R. H. Love Galleries, Chicago (as Farmhouse, Giverny in Snow).

Lot Essay:
The present work, Ferme de la Dîme, Giverny, 1909, depicts a historic structure in Giverny dating to the 13th century. Dimière barns, including the one in Giverny, were built to store the tithe (Dîme), a tax of one tenth of all cattle and crops intended for the Catholic church. The Dîmière barn served to protect these harvests from bad weather until they were redistributed to their beneficiary, the secular clergy of the Abbey of Saint-Ouen of Rouen. But with the fall of the Ancient Régime, during the French Revolution, the barn lost its secular utility and was transformed into a farm building. It now exists as a bespoke bed and breakfast.

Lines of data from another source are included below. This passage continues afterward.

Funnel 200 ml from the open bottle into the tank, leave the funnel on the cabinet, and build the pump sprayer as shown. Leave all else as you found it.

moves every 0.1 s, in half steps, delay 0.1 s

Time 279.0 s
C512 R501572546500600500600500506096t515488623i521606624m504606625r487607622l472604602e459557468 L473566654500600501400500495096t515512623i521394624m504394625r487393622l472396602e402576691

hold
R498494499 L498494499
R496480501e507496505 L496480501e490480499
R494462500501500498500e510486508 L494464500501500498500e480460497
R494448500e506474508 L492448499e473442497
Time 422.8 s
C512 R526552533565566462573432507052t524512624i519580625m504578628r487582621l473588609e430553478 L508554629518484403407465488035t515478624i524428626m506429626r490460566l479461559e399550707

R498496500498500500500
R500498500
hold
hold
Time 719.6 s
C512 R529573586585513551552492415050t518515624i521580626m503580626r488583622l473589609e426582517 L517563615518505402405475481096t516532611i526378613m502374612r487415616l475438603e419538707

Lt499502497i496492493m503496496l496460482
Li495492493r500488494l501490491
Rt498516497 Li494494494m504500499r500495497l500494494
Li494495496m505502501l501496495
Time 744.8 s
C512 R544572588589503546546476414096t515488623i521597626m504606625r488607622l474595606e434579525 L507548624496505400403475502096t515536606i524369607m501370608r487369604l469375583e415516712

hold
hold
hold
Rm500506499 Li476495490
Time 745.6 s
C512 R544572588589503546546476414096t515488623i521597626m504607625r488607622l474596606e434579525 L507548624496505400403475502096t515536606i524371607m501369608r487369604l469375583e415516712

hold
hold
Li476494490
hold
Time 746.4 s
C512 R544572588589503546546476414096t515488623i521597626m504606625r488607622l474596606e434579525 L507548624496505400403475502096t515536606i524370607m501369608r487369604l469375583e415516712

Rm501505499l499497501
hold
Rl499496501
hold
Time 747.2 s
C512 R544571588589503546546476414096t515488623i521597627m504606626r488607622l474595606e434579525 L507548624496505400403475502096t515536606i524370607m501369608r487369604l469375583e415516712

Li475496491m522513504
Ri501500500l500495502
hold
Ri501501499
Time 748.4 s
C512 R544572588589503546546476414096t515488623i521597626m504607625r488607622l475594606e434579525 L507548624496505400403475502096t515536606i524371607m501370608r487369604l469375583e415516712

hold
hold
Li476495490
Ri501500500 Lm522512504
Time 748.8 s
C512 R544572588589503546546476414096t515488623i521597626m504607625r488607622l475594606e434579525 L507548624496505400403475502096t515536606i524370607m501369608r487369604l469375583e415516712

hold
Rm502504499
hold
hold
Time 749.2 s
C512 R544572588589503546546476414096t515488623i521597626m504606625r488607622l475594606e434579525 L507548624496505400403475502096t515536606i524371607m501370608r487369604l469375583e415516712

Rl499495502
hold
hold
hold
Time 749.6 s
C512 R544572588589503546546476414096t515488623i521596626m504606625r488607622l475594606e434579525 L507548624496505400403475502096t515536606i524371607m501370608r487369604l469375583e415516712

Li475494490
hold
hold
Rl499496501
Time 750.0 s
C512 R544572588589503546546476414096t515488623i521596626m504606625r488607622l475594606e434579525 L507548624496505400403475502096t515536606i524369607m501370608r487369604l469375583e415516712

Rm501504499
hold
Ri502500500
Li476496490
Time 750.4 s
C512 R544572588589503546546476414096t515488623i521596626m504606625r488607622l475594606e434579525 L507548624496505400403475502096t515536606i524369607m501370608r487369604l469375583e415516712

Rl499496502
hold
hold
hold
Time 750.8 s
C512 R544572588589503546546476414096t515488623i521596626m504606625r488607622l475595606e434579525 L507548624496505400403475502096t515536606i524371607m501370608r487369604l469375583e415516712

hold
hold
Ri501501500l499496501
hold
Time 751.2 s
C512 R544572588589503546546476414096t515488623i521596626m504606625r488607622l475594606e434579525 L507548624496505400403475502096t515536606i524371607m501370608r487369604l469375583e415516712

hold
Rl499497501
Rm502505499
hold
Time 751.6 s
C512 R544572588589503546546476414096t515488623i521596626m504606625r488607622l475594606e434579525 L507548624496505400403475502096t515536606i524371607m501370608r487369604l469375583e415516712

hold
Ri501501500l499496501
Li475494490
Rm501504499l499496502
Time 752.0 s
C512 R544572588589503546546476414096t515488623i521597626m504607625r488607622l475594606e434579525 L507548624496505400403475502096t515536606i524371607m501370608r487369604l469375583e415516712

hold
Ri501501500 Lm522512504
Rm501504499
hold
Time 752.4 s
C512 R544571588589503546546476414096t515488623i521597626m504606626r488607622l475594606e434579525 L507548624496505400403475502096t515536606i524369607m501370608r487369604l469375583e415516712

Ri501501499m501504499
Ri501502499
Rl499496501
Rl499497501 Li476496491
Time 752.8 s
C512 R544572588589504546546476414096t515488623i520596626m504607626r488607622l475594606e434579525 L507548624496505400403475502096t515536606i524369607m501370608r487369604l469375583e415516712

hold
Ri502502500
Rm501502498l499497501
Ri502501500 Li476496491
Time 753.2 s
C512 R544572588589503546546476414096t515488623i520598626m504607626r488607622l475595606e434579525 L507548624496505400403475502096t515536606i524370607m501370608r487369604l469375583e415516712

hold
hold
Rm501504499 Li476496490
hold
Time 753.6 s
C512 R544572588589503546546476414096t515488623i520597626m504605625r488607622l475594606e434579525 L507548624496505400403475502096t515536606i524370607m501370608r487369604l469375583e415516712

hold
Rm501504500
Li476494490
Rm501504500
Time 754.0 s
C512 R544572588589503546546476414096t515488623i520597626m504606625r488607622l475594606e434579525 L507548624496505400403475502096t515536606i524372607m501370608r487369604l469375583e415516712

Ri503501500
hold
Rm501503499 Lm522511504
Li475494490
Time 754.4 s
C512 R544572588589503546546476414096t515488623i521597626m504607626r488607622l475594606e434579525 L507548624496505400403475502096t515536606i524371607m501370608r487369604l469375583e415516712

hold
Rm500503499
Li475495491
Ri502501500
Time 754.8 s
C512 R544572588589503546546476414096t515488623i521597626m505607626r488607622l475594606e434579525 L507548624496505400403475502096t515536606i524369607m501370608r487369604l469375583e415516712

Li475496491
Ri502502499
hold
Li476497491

The son of a prominent businessman, Columbus, Ohio born Theodore Earl Butler settled in Giverny, France in 1892, after attending the Art Students League of New York and the academies Julian and Colarossi in Paris. The artist was to become an integral part of a burgeoning American Impressionist artistic community, which included Theodore Robinson and Philip Leslie Hale, among others. Butler also befriended Claude Monet, and eventually married Monet’s stepdaughter Suzanne Hoschedé and, after her death, her sister, Marthe Hoschedé.

At Giverny, Butler crafted his own style, combining Impressionist color and brushwork with Post-Impressionist abstracted, flattened forms and an emphasis on patterning. He used this technique to craft numerous variations of the landscape surrounding him. The artist was particularly fascinated with the changeability of the winter season, and found endless possibilities in its gray days, overcast skies, leafless trees, and snow-covered fields and roads. Ferme de la Dîme, Giverny exhibits the expressive, flat brushwork of Post-Impressionism, as seen in the brushy outlines of the trees and thick borders describing the farm’s shape, while simultaneously, the blue, purple, and gray tones scintillate across the surface and perfectly evoke the chill of a misty winter day.